Nobody wants to be another Sekiria.
“We want people to sleep with us instead,”
I think Nam got the idea. I think. It’s hard to tell whether she’s joking, or if she’s really that naïve. She’s supposed to be the naïve one. That’s the mind she was given. She’s almost like a child – beyond sheltered.
On the other hand, Lou fights. She’s made to resist. She’s allowed to understand it far faster. She settles herself back against the wall, crossing her arms,
“We want work because we’re good, not because we’ll give it up easily.”
Nam gets it then with a smile, while I worry that it won’t really stick long term, because it’s just a little outside her personality limits. She’ll remember the conversation with perfect recall – but she mightn’t really grok the idea.
“Our reputation is important. People won’t respect us if they think we achieved anything without having any talent,” I say. “And if they don’t respect us, they won’t pay us.”

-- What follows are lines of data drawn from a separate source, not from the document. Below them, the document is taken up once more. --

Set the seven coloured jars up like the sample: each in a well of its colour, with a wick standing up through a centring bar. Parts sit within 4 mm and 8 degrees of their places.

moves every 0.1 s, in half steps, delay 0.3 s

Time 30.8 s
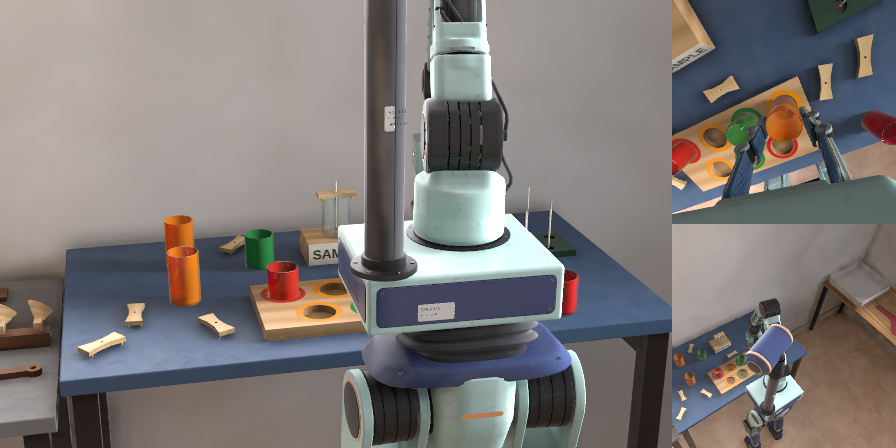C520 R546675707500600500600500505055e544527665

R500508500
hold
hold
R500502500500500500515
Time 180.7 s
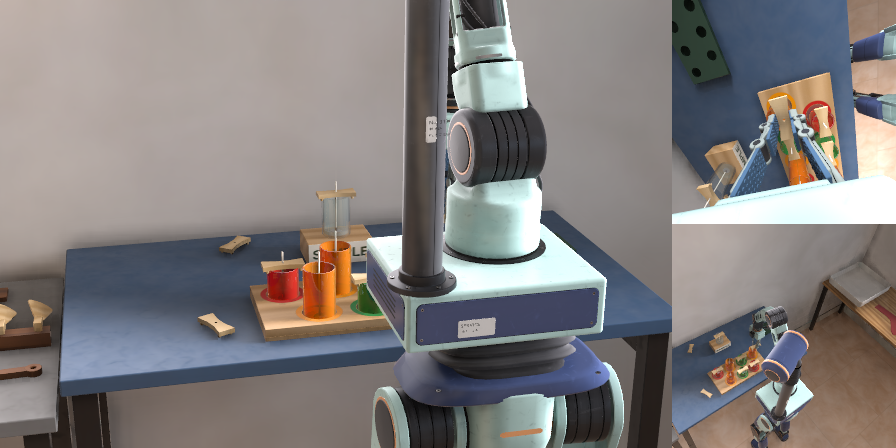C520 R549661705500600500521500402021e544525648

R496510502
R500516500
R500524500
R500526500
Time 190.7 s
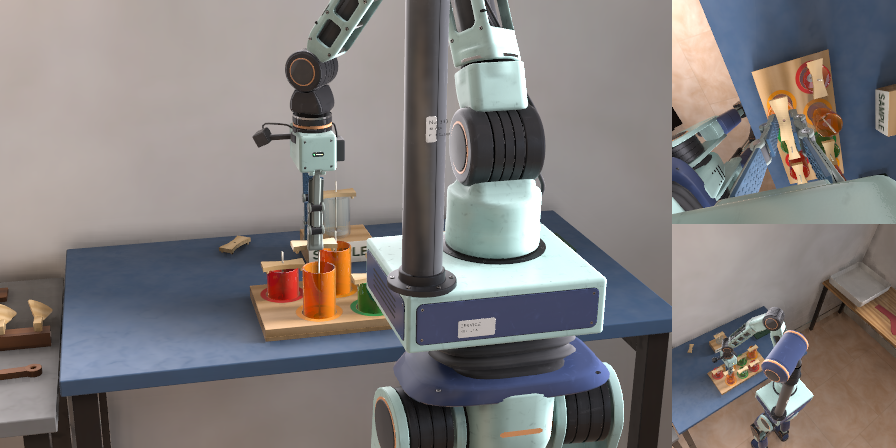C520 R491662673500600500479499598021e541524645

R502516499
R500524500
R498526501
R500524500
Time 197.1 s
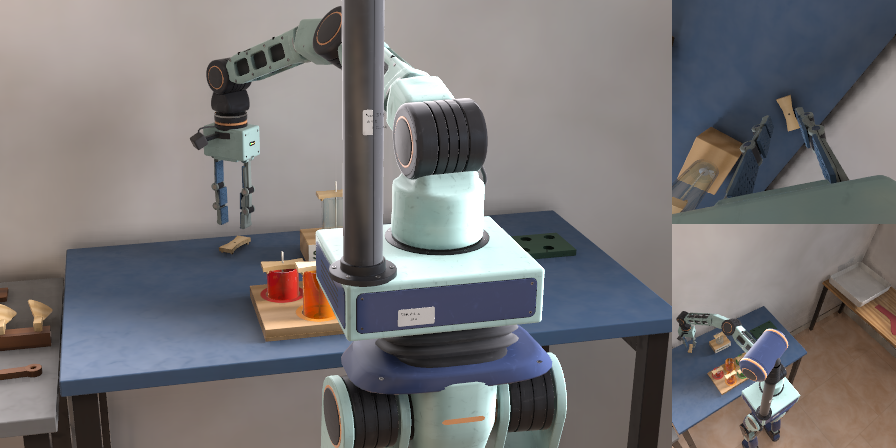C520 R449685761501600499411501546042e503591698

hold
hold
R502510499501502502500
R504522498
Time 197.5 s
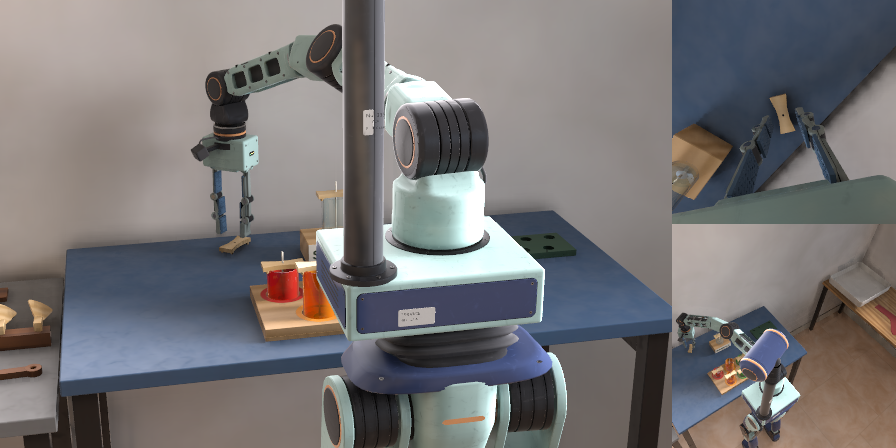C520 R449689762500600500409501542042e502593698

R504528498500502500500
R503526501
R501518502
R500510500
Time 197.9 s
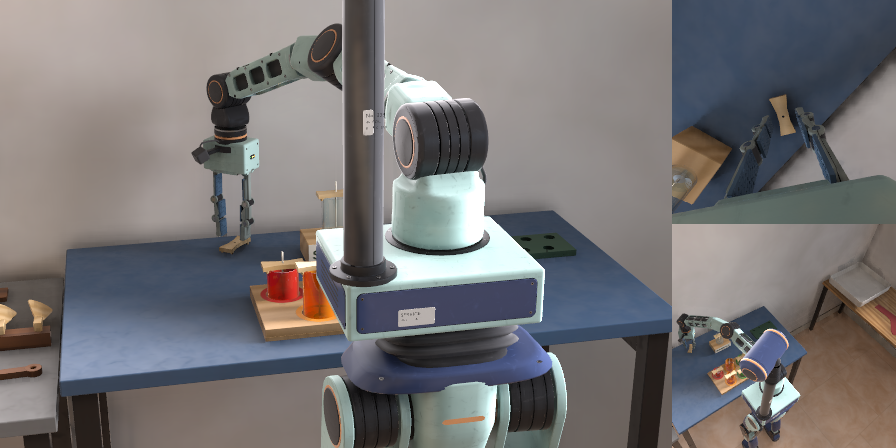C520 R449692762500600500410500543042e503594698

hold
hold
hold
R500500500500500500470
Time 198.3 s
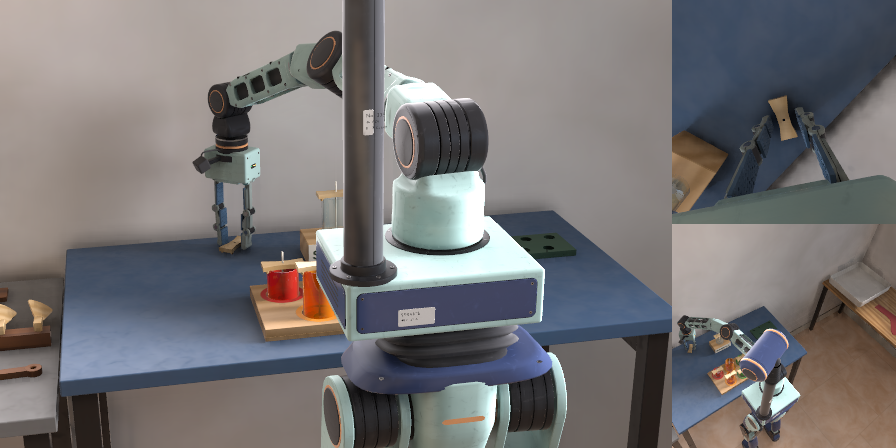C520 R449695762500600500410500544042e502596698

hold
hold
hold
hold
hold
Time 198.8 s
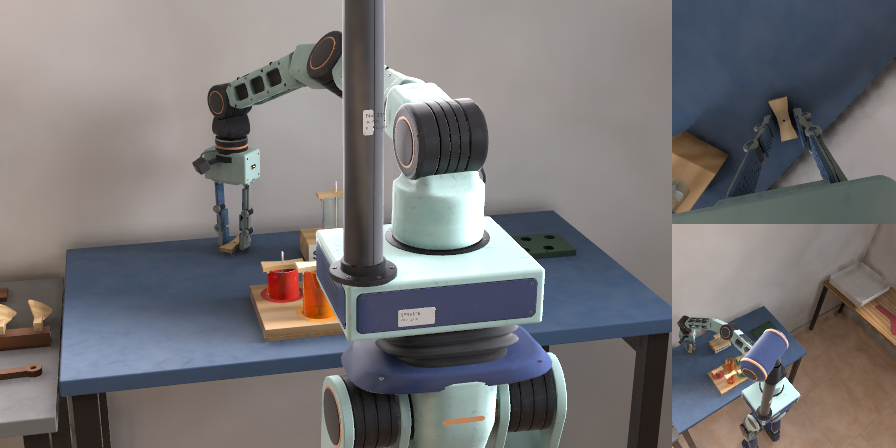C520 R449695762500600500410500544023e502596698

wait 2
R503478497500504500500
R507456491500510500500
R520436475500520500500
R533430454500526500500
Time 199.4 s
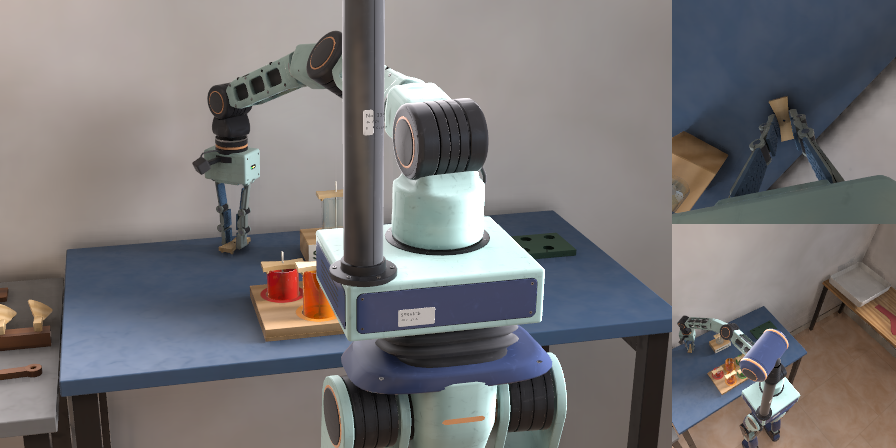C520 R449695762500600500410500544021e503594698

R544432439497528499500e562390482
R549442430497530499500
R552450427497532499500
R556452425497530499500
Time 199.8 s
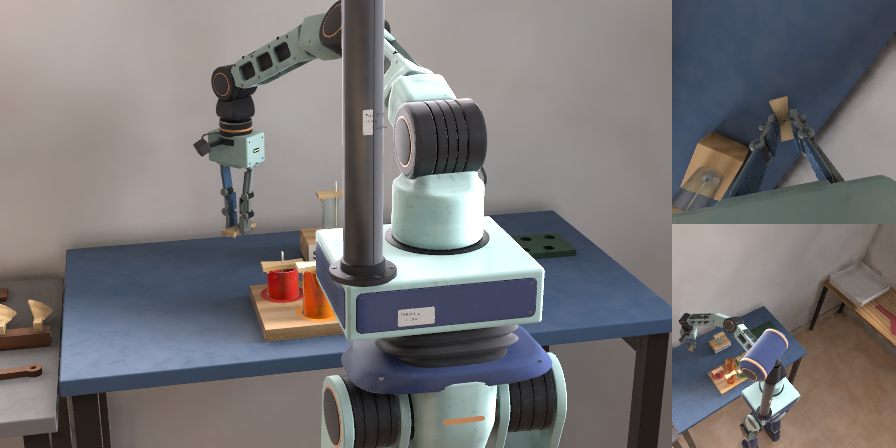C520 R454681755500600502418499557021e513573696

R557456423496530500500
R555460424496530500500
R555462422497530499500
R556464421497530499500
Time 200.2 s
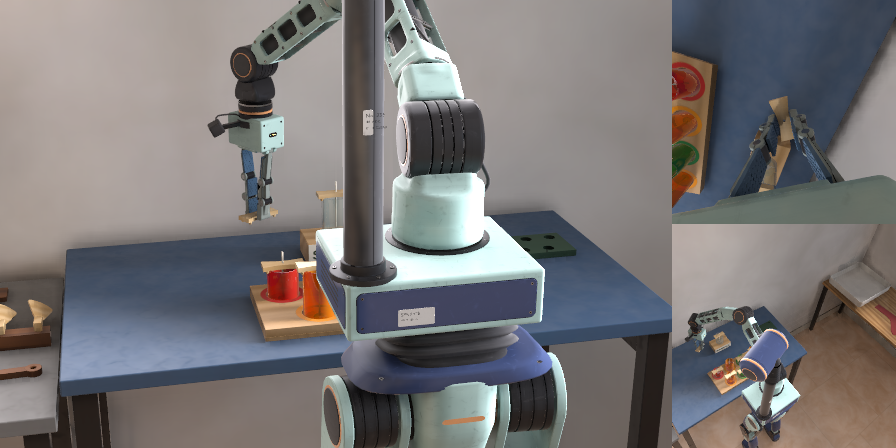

Anri’s practical. She’s quiet. She’s effective. She’ll sit all day in front of a computer terminal managing our social media with far more intelligence that I would.
“The people who’ll actually pay us will never even meet us. They’ll only ever hear us on the internet,”
And our special skills don’t carry through recordings.
“The torrent of our last show’s been downloaded fifteen hundred times,” she continued. “Patreon might cover our rent this month.”
Four pairs of eyes turned to Sylvie. She glanced between us. Anger spiced the air.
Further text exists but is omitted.